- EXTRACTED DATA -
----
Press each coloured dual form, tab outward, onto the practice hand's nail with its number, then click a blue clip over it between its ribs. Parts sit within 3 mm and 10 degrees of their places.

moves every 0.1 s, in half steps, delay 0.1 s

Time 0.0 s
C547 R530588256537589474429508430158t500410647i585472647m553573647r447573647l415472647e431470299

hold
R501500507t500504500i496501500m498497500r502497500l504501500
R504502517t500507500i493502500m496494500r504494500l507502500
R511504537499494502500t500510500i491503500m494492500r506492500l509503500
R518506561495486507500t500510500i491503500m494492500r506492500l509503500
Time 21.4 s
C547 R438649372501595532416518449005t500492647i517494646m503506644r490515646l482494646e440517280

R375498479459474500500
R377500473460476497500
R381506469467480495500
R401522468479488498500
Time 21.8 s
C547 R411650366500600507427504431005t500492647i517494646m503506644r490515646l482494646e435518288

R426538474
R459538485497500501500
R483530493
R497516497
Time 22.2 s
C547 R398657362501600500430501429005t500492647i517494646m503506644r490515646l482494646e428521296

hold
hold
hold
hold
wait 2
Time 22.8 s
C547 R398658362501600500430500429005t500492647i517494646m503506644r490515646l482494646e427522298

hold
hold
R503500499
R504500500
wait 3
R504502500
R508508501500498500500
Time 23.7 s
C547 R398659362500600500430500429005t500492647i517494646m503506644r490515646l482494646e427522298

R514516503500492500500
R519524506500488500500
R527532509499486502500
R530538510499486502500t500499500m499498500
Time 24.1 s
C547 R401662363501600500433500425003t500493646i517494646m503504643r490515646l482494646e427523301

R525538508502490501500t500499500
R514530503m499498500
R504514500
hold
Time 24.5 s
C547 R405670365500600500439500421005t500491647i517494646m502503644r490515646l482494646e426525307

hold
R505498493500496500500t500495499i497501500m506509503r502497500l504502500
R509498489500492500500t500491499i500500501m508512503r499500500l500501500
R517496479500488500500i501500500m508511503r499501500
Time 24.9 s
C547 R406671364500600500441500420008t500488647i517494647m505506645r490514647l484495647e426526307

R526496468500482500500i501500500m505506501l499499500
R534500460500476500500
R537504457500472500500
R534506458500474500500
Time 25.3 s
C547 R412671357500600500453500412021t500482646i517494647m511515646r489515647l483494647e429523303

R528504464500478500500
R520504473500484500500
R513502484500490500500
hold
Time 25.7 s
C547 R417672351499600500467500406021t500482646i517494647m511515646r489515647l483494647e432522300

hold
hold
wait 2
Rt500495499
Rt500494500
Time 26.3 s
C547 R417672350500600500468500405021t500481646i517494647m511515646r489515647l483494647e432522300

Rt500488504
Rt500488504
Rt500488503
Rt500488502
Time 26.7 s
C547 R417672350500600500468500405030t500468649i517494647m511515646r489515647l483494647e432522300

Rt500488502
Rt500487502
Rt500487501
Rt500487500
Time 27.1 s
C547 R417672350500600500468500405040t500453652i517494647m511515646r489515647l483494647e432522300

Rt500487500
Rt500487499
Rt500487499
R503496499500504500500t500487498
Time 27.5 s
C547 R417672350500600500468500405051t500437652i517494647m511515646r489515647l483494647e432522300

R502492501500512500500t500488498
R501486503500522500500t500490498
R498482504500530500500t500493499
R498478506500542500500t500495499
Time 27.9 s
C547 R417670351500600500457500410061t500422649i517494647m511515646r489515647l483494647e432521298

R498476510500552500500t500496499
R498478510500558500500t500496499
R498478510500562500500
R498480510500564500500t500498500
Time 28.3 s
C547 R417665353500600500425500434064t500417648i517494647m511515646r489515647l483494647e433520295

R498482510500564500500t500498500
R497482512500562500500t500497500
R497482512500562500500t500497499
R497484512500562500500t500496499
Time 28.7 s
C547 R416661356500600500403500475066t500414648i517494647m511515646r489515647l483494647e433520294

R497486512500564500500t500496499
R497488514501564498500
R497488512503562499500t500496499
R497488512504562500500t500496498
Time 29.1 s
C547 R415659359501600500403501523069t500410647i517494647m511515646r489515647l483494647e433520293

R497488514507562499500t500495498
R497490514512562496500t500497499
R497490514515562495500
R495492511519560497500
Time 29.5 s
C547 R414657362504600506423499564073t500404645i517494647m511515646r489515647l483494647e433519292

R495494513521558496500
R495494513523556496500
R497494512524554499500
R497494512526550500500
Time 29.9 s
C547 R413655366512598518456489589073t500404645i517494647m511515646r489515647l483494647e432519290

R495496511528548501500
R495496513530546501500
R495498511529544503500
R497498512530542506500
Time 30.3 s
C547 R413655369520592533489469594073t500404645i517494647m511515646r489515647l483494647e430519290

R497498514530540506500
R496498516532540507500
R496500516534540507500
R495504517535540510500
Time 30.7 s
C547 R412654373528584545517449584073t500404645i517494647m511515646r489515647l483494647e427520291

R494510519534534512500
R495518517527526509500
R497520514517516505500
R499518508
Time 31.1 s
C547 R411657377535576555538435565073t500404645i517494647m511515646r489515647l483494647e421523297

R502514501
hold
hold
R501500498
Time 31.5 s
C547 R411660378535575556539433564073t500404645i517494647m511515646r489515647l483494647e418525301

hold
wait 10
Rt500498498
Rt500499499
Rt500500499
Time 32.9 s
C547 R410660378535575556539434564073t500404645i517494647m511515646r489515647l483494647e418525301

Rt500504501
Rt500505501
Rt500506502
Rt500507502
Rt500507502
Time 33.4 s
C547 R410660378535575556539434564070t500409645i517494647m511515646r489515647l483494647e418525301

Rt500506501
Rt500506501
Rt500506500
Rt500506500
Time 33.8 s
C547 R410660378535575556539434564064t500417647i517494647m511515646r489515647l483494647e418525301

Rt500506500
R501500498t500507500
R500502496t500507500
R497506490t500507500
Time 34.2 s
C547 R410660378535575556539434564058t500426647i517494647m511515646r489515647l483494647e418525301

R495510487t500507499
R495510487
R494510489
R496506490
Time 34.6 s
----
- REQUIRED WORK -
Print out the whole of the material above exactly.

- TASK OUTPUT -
Press each coloured dual form, tab outward, onto the practice hand's nail with its number, then click a blue clip over it between its ribs. Parts sit within 3 mm and 10 degrees of their places.

moves every 0.1 s, in half steps, delay 0.1 s

Time 0.0 s
C547 R530588256537589474429508430158t500410647i585472647m553573647r447573647l415472647e431470299

hold
R501500507t500504500i496501500m498497500r502497500l504501500
R504502517t500507500i493502500m496494500r504494500l507502500
R511504537499494502500t500510500i491503500m494492500r506492500l509503500
R518506561495486507500t500510500i491503500m494492500r506492500l509503500
Time 21.4 s
C547 R438649372501595532416518449005t500492647i517494646m503506644r490515646l482494646e440517280

R375498479459474500500
R377500473460476497500
R381506469467480495500
R401522468479488498500
Time 21.8 s
C547 R411650366500600507427504431005t500492647i517494646m503506644r490515646l482494646e435518288

R426538474
R459538485497500501500
R483530493
R497516497
Time 22.2 s
C547 R398657362501600500430501429005t500492647i517494646m503506644r490515646l482494646e428521296

hold
hold
hold
hold
wait 2
Time 22.8 s
C547 R398658362501600500430500429005t500492647i517494646m503506644r490515646l482494646e427522298

hold
hold
R503500499
R504500500
wait 3
R504502500
R508508501500498500500
Time 23.7 s
C547 R398659362500600500430500429005t500492647i517494646m503506644r490515646l482494646e427522298

R514516503500492500500
R519524506500488500500
R527532509499486502500
R530538510499486502500t500499500m499498500
Time 24.1 s
C547 R401662363501600500433500425003t500493646i517494646m503504643r490515646l482494646e427523301

R525538508502490501500t500499500
R514530503m499498500
R504514500
hold
Time 24.5 s
C547 R405670365500600500439500421005t500491647i517494646m502503644r490515646l482494646e426525307

hold
R505498493500496500500t500495499i497501500m506509503r502497500l504502500
R509498489500492500500t500491499i500500501m508512503r499500500l500501500
R517496479500488500500i501500500m508511503r499501500
Time 24.9 s
C547 R406671364500600500441500420008t500488647i517494647m505506645r490514647l484495647e426526307

R526496468500482500500i501500500m505506501l499499500
R534500460500476500500
R537504457500472500500
R534506458500474500500
Time 25.3 s
C547 R412671357500600500453500412021t500482646i517494647m511515646r489515647l483494647e429523303

R528504464500478500500
R520504473500484500500
R513502484500490500500
hold
Time 25.7 s
C547 R417672351499600500467500406021t500482646i517494647m511515646r489515647l483494647e432522300

hold
hold
wait 2
Rt500495499
Rt500494500
Time 26.3 s
C547 R417672350500600500468500405021t500481646i517494647m511515646r489515647l483494647e432522300

Rt500488504
Rt500488504
Rt500488503
Rt500488502
Time 26.7 s
C547 R417672350500600500468500405030t500468649i517494647m511515646r489515647l483494647e432522300

Rt500488502
Rt500487502
Rt500487501
Rt500487500
Time 27.1 s
C547 R417672350500600500468500405040t500453652i517494647m511515646r489515647l483494647e432522300

Rt500487500
Rt500487499
Rt500487499
R503496499500504500500t500487498
Time 27.5 s
C547 R417672350500600500468500405051t500437652i517494647m511515646r489515647l483494647e432522300

R502492501500512500500t500488498
R501486503500522500500t500490498
R498482504500530500500t500493499
R498478506500542500500t500495499
Time 27.9 s
C547 R417670351500600500457500410061t500422649i517494647m511515646r489515647l483494647e432521298

R498476510500552500500t500496499
R498478510500558500500t500496499
R498478510500562500500
R498480510500564500500t500498500
Time 28.3 s
C547 R417665353500600500425500434064t500417648i517494647m511515646r489515647l483494647e433520295

R498482510500564500500t500498500
R497482512500562500500t500497500
R497482512500562500500t500497499
R497484512500562500500t500496499
Time 28.7 s
C547 R416661356500600500403500475066t500414648i517494647m511515646r489515647l483494647e433520294

R497486512500564500500t500496499
R497488514501564498500
R497488512503562499500t500496499
R497488512504562500500t500496498
Time 29.1 s
C547 R415659359501600500403501523069t500410647i517494647m511515646r489515647l483494647e433520293

R497488514507562499500t500495498
R497490514512562496500t500497499
R497490514515562495500
R495492511519560497500
Time 29.5 s
C547 R414657362504600506423499564073t500404645i517494647m511515646r489515647l483494647e433519292

R495494513521558496500
R495494513523556496500
R497494512524554499500
R497494512526550500500
Time 29.9 s
C547 R413655366512598518456489589073t500404645i517494647m511515646r489515647l483494647e432519290

R495496511528548501500
R495496513530546501500
R495498511529544503500
R497498512530542506500
Time 30.3 s
C547 R413655369520592533489469594073t500404645i517494647m511515646r489515647l483494647e430519290

R497498514530540506500
R496498516532540507500
R496500516534540507500
R495504517535540510500
Time 30.7 s
C547 R412654373528584545517449584073t500404645i517494647m511515646r489515647l483494647e427520291

R494510519534534512500
R495518517527526509500
R497520514517516505500
R499518508
Time 31.1 s
C547 R411657377535576555538435565073t500404645i517494647m511515646r489515647l483494647e421523297

R502514501
hold
hold
R501500498
Time 31.5 s
C547 R411660378535575556539433564073t500404645i517494647m511515646r489515647l483494647e418525301

hold
wait 10
Rt500498498
Rt500499499
Rt500500499
Time 32.9 s
C547 R410660378535575556539434564073t500404645i517494647m511515646r489515647l483494647e418525301

Rt500504501
Rt500505501
Rt500506502
Rt500507502
Rt500507502
Time 33.4 s
C547 R410660378535575556539434564070t500409645i517494647m511515646r489515647l483494647e418525301

Rt500506501
Rt500506501
Rt500506500
Rt500506500
Time 33.8 s
C547 R410660378535575556539434564064t500417647i517494647m511515646r489515647l483494647e418525301

Rt500506500
R501500498t500507500
R500502496t500507500
R497506490t500507500
Time 34.2 s
C547 R410660378535575556539434564058t500426647i517494647m511515646r489515647l483494647e418525301

R495510487t500507499
R495510487
R494510489
R496506490
Time 34.6 s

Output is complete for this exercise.